MICHAEL M. BILANDIC: I was just telling our friend Gabe that you were the first person to speak to my class at NYU, two weeks after 9/11.

OLIVER STONE: I really spoke to your class two weeks after?

MB: Yeah. Maybe not exactly two weeks, but shortly after. I moved to New York for film school in August, 2001. Then, all of a sudden, this historic event happens. Everything gets cancelled. It’s total chaos. And when they finally bring classes back, they tell us our first visiting lecturer is Oliver Stone. You showed up, you’d come straight from Ground Zero.

OS: Was it a small class?

MB: It was pretty small. Everyone was arguing about geopolitics, Afghanistan, commando units, Bin Laden. And the late underground filmmaker Nick Zedd stormed in and made some unclear accusation about Natural Born Killers (1994) ripping off War is Menstrual Envy (1992). I have no idea what his angle was, but the whole experience was a memorable introduction to film school. Are you still involved with NYU?

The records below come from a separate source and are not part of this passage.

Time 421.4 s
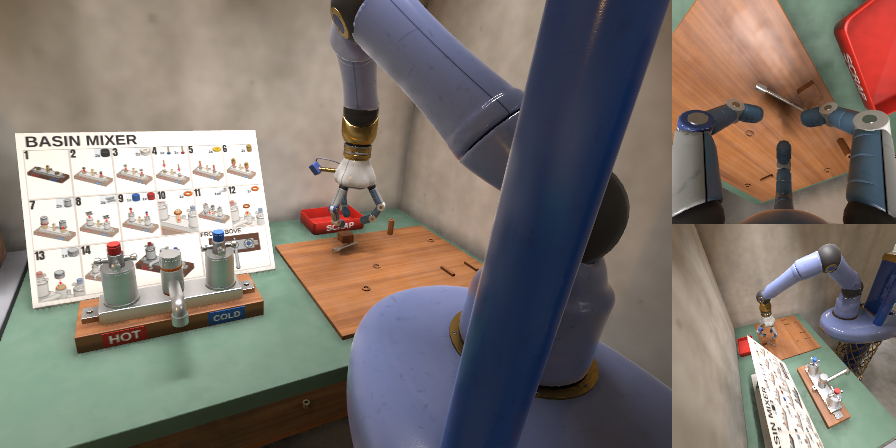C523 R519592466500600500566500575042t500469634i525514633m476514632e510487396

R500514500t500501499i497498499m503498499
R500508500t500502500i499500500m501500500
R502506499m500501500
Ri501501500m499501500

OS: I gave a screenwriting scholarship to NYU. Every year people get a certain amount of money if they win the prize as a screenplay writer. I was trying to develop the screenplay aspect of NYU because when I was there, no one took a screenwriting class, except me, maybe five other people. They never had screenwriting as an understanding. Cameras, yeah, but they were not into screenwriting. Anyway.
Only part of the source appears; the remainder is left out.